Но Моне на это плевать. Кувшинкам плевать тоже. Или все-таки не плевать. Им не плевать в том плане, что они хотят, чтобы случилось что-то еще. Потому что, конечно, та реальность, что скрыта в множащихся и движущихся поверхностях мира кувшинок – подлинная. Моне ее не выдумывал. Она реальна. И мы тоже можем стать этой реальностью – если позволим этому случиться. Отчего Моне так уперся рогом насчет этих полотен и так настаивал на просторных овальных залах, дизайне, архитектуре и прочем – кристально ясно. Моне вел себя как совершеннейший сукин сын в отношении всех, кто оказался как-либо втянут в эту историю с его подарком французскому народу, французским властям – по сути, с его подарком целому миру, вселенной. Он заявил: «Я желаю передать эти последние картины в дар французским властям, их можно выставлять в этом старом здании, но его для этого придется переиначить», – и вот это здание, в итоге ставшее Оранжери, переделали по его указаниям, на долю скольких-то там людей выпал кошмарный труд – выполнять прихоти невероятно капризного деда-художника, и можно было ручаться, что дело предстоит сложное и бесконечно изматывающее, ибо Моне прекрасно знал, что требует почти невозможного.
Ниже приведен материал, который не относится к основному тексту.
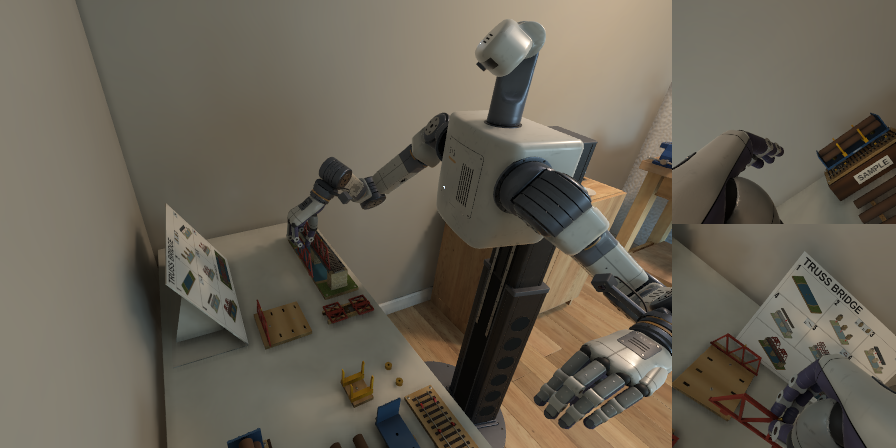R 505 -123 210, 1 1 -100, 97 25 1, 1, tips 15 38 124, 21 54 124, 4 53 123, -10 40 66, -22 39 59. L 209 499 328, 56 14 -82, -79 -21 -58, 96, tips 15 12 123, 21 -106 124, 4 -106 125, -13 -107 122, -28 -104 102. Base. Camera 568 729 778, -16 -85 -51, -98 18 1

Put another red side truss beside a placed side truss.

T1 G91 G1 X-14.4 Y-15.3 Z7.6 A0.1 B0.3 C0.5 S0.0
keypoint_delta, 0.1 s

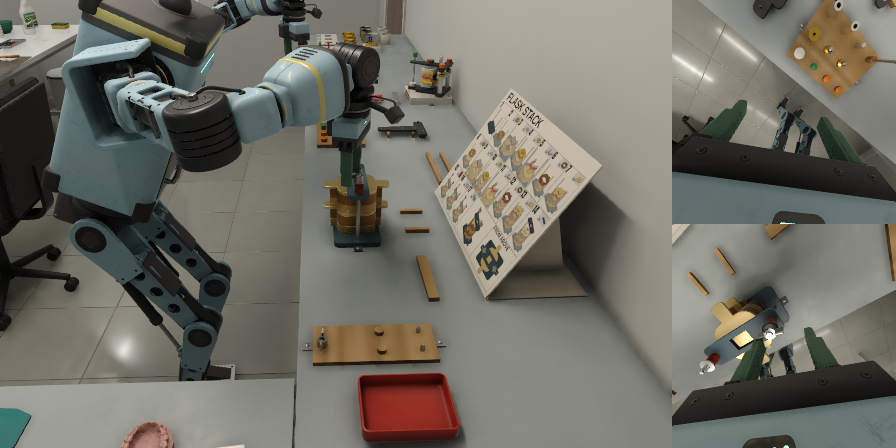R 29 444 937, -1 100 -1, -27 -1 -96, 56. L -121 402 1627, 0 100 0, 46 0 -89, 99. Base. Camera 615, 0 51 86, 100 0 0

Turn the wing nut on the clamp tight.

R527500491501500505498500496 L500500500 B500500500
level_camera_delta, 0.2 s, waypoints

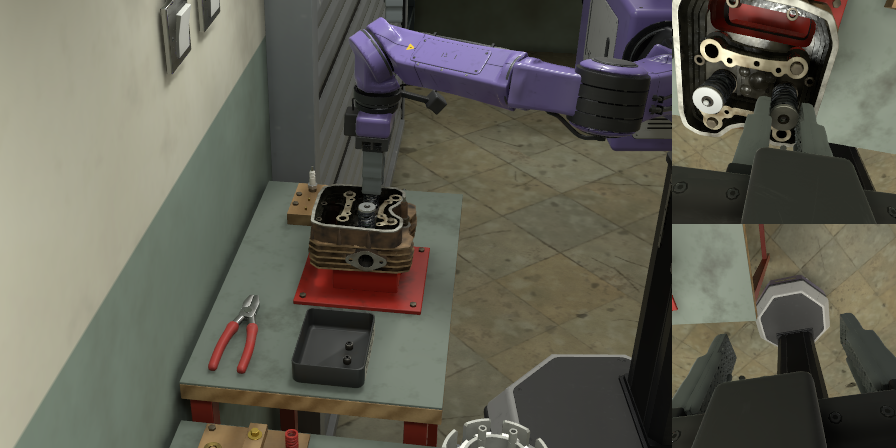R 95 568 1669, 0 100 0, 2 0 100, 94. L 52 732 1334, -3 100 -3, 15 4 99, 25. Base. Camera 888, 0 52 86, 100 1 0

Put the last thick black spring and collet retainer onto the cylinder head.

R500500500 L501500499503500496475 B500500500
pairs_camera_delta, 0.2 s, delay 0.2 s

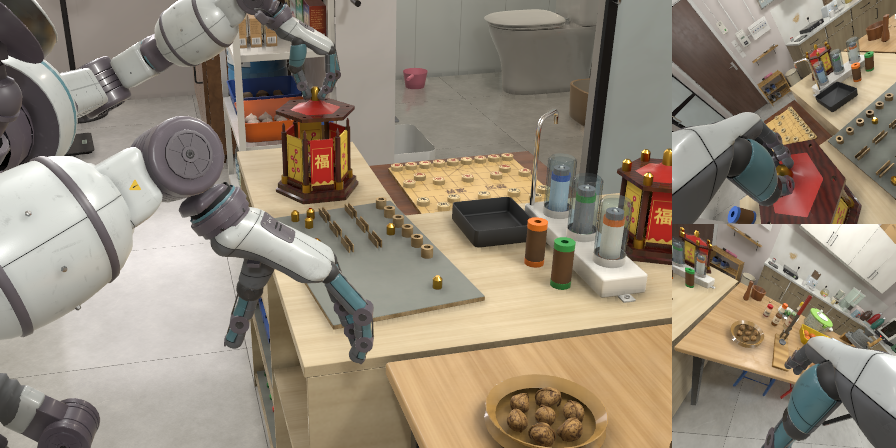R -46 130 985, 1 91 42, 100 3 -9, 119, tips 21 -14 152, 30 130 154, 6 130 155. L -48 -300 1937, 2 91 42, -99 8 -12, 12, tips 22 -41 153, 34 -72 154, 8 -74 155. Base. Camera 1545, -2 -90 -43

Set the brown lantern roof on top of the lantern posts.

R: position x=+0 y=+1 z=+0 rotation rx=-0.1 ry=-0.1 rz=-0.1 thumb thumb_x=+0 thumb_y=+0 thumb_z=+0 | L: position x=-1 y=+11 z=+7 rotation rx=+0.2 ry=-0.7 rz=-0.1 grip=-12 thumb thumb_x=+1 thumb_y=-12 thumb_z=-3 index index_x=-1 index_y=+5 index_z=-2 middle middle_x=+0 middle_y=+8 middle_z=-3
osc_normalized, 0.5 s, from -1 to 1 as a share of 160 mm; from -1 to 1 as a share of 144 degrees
Он требовал создать такое пространство, которое явило бы истину, стало бы откровением. И это откровение заключалось бы в созерцании цикла картин, которые лишат вас обычных навыков зрительного восприятия, лишат вас способности быть тем-кто-смотрит – вы ведь привыкли себя таковым считать, – и вместо этого размотают, раскрутят, будто волчок, размажут и исказят ваше чувство того, на что именно глядит взгляд, пока наконец – если вы проведете достаточно времени, находясь в этих залах по-настоящему, – не случится еще кое-что: пока вы не перестанете быть чем-то отдельным, глядящим на что-то другое, и не начнете становиться с ним одним целым. Пока не начнете быть одним целым с этим спутанно-переплетенным месивом. Вы наконец поймете все это – благодаря тому, что в какой-то мере этим вот будете.